Смит решительно вытряхнул из головы постоянно витавшие в ней мысли о неуклонно стареющем и быстро слепнущем Генделе и склонился над пачкой счетов и расписок, чтобы внести их в расходно-приходную книгу.
Похоже, Гендель всё-таки не захотел оставаться в постели дольше привычного. Смит услышал сверху тяжёлый медленный звук его шагов, скрежет отодвигаемого кресла и зычный голос, требовавший, чтобы главный его камеринер, Питер Леблон, «пошевеливался». Скоро, видимо, Гендель позовёт к себе Смита или сам захочет спуститься сюда – дело прежде всего. На кухне уже загремели посудой, готовя хозяину плотный завтрак. Гендель любит вкусно поесть. Ну, хоть это его ещё радует.
Дверной молоток настойчиво застучал. Лакей, отворивший дверь, пытался кому-то внушить, что господин Гендель только что встал и никого ещё не принимает, но женский голос упорно настаивал.
Кто бы это мог быть? Смиту показалось, что голос принадлежит новой любимице Генделя – примадонне Джулии Фрази, милой трудолюбивой толстушке, которую Гендель переманил в позапрошлом году из труппы лорда Миддлсекса и теперь поручает ей все главные партии в своих ораториях. Голос у неё совершенно необычайный, словно прохладная ключевая вода в хрустальном фиале. А характер – напротив, живой и сердечный. Настоящая редкость среди примадонн.

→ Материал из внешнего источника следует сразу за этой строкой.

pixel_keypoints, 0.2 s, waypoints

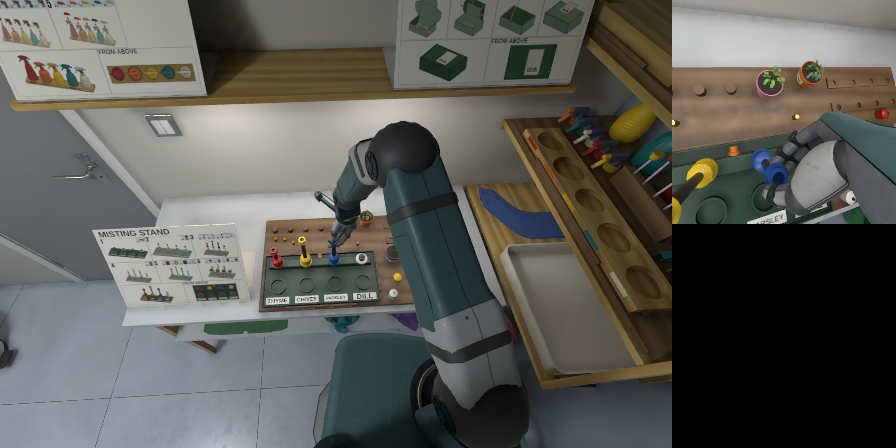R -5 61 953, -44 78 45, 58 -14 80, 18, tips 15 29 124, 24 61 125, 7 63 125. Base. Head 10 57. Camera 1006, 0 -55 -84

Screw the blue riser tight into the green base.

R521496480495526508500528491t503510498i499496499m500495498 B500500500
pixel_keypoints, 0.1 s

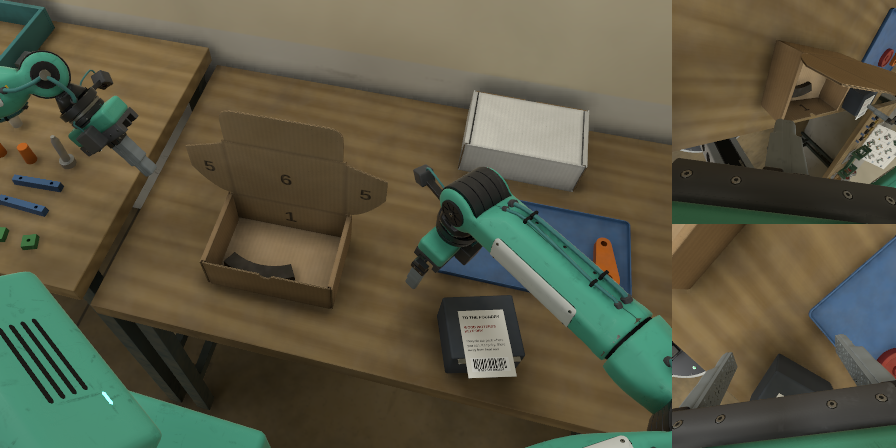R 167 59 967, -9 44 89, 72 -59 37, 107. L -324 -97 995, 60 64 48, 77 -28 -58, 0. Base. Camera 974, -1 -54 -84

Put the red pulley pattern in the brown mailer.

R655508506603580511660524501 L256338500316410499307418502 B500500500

Если это Фрази, то надо, конечно, впустить её. Вдруг окажется, что она вызвана на репетицию, про которую Смиту не сообщили?
Смит встал и вышел в прихожую.
Нет, там была не Фрази, а другая низенькая полноватая итальянка – Куццони. Вся в чёрном, без колец и брошек, однако с жемчужиной на дряблой шее, с обтёрханной бархатной сумочкой, из которой она своей коротенькой лапкой в митенке пыталась вынуть какие-то письма…

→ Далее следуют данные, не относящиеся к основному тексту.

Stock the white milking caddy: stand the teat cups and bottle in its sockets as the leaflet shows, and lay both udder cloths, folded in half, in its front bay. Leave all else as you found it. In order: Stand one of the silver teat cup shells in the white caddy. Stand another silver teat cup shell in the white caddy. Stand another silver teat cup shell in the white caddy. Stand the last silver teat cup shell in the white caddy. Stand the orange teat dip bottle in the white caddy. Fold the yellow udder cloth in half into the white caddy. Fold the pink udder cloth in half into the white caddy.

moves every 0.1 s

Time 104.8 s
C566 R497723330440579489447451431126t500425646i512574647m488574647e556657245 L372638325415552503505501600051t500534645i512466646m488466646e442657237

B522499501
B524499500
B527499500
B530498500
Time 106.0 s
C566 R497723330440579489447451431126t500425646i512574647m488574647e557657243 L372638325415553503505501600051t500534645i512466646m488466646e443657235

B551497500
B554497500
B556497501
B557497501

— Мадам, позвольте пригласить вас в приёмную, — отвлёк Смит удар на себя, оттесняя настырную визитершу от лестницы, ведущей в комнаты Генделя. Куццони в былые годы так часто бывала здесь, что отлично знала расположение всех помещений.

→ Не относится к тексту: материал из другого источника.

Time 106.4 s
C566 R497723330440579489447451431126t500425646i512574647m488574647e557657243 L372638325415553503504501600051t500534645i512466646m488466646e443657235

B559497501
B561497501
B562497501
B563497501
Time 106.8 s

— Я, собственно, к господину Генделю, если позволите, мистер Смит, — не двинулась с места она.
— Маэстро ещё не закончил свой туалет. Его бреют и одевают. Он не примет ни вас, при всём почтении, ни кого-либо другого, пока не позавтракает.
— А вас, мистер Смит?
— Я, как ближайший помощник, имею право зайти к нему в любое время.
— Так зайдите, прошу вас! Скажите ему, что несчастная, бедствующая, всеми отвергнутая Франческа Куццони, его первая Клеопатра, его Теофана, его Роделинда, его Лисаура, – умоляет его о встрече!
Смит поморщился от такого нагромождения театральных аффектов. Но возражать этой женщине – всё равно что лить масло в огонь. Ведь она, коли ей удалось переступить порог, не покинет этого дома, пока не добьётся желаемого. А ему и в голову не пришло строго-настрого приказать лакею и прочим слугам, чтобы мадам Куццони (или Сандони, как она иногда называет себя) ни за что не впускали сюда.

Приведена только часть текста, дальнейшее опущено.